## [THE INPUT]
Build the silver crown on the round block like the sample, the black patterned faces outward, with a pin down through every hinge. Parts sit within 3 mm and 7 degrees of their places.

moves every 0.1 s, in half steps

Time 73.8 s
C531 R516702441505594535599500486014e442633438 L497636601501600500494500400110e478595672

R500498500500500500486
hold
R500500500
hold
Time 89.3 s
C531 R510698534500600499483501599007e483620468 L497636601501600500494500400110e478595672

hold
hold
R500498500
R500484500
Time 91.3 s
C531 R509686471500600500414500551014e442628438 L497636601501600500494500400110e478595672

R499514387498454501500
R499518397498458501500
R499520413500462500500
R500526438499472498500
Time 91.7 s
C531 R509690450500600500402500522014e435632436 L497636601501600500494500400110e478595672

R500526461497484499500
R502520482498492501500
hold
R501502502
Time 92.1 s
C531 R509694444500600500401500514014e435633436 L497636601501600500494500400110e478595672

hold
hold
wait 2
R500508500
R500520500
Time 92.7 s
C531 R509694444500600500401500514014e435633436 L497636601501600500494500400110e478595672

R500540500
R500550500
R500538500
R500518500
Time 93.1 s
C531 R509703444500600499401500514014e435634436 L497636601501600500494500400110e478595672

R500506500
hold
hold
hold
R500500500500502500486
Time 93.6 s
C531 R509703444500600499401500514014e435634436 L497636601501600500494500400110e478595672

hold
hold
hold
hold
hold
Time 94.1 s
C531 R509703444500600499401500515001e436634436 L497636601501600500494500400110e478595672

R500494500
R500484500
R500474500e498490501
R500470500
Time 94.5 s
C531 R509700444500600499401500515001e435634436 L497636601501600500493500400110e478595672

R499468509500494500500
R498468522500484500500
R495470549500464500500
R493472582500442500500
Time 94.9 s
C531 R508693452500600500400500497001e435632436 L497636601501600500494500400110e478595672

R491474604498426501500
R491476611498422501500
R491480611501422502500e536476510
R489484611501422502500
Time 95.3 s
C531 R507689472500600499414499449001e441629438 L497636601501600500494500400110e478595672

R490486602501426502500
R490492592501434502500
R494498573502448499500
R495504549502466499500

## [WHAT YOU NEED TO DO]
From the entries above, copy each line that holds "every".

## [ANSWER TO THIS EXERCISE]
Build the silver crown on the round block like the sample, the black patterned faces outward, with a pin down through every hinge. Parts sit within 3 mm and 7 degrees of their places.
moves every 0.1 s, in half steps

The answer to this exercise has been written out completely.